The block size of the charge should be appropriate to ensure the charging density. Too fine a charge increases the contact area between the charges. When the charge is too large, the bulk density of the entire charge column decreases. Both increase the resistance value of the charge column.

3.3 Charging and Melting

Before charging, the residual steel and slag in the furnace should be removed, and the damage to the furnace lining should be checked. The local damage should be repaired if it turns black due to rapid cooling. The particle size of the repair material should be smaller than the knotting material, and the adhesive used should be slightly more. Large furnaces with severe damage can be hoisted into iron molds for filling and knotting.

Because the induction furnace cools down quickly after steel is tapped, it must be charged quickly. Charge barrels should be used as much as possible. To accelerate melting, the charge should be reasonably distributed according to the temperature distribution in the furnace.

In order to form slag in advance, slag accounting for 1% of the charge weight can be added to the bottom of the furnace before charging. Lime and fluorite are added to alkaline furnaces, and broken glass is added to acid furnaces.

At the beginning of melting, the current is unstable because the inductance and capacitance on the line cannot be matched quickly, so low power can only be supplied in a short time. After the current stabilizes, it should be switched to full load power supply. The capacitance should be adjusted continuously during the melting process to keep the electrical equipment with a high power factor. After the charge is fully melted, the molten steel is heated to a certain degree, and then the input power is reduced according to the smelting requirements.

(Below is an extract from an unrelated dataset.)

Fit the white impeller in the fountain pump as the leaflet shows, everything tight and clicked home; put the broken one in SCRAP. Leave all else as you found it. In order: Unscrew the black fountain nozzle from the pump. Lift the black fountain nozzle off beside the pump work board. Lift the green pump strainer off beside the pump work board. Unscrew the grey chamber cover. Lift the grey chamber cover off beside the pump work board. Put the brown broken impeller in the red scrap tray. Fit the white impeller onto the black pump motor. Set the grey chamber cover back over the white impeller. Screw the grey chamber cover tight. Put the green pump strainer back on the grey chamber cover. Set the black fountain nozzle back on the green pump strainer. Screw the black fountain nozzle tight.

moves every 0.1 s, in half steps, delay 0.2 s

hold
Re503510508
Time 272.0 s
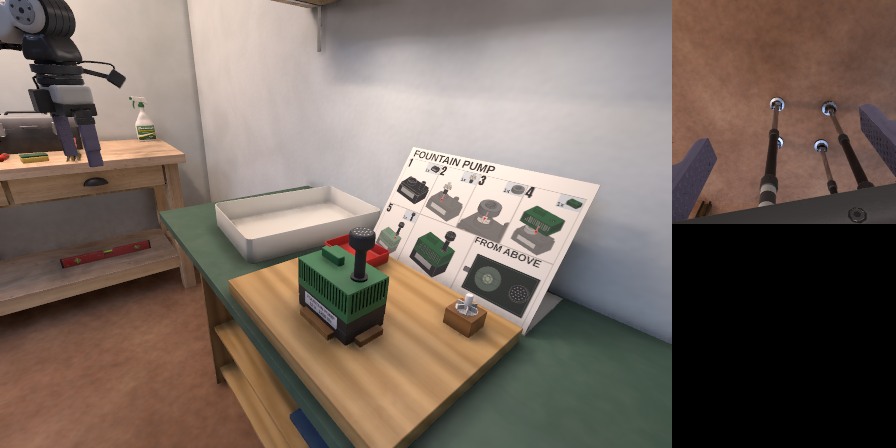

The appropriate melting time should be controlled. If the melting time is too short, it will cause difficulties in the selection of voltage and capacitance, and if it is too long, it will increase the useless heat loss.

The “bridging” phenomenon will occur if the charge is improperly laid or the charge contains too much rust. Otherwise, the overheating of the bottom molten steel will not only damage the furnace lining, but also cause the molten steel to absorb a large amount of gas.

Due to the electromagnetic stirring, the middle part of the molten steel rises, and the slag often flows to the edge of the crucible and sticks to the furnace wall. Therefore, slag should be continuously added according to the furnace conditions during the melting process.

3.4 Refining and deoxidation

Deoxidation is one of the important tasks of induction furnace smelting. In order to achieve a good deoxidation effect, the first thing to do is to choose a slag with suitable composition. The temperature of the induction furnace slag is relatively low, so a slag with a low melting point and good fluidity should be selected. Usually 70% lime and 30% fluorite are used as alkaline slag materials. Since fluorite is constantly volatilized during the smelting process, it should be replenished at any time, but considering the erosion and penetration of fluorite on the crucible, the amount added should not be too much.

The alloying of the induction furnace is the same as that of the electric arc furnace. Some alloying elements can be added during charging, and some can be added when the deoxidation is good. When the slag is completely reduced, the alloying operation can be carried out. Before the addition of easily oxidizable elements, the reducing slag can be completely or partially removed to increase its recovery rate. Due to the electromagnetic stirring effect, the added ferroalloy generally melts faster and is more evenly distributed.

The temperature before tapping can be measured by an optical pyrometer or an inserted thermocouple. Aluminum can be inserted for final deoxidation before tapping.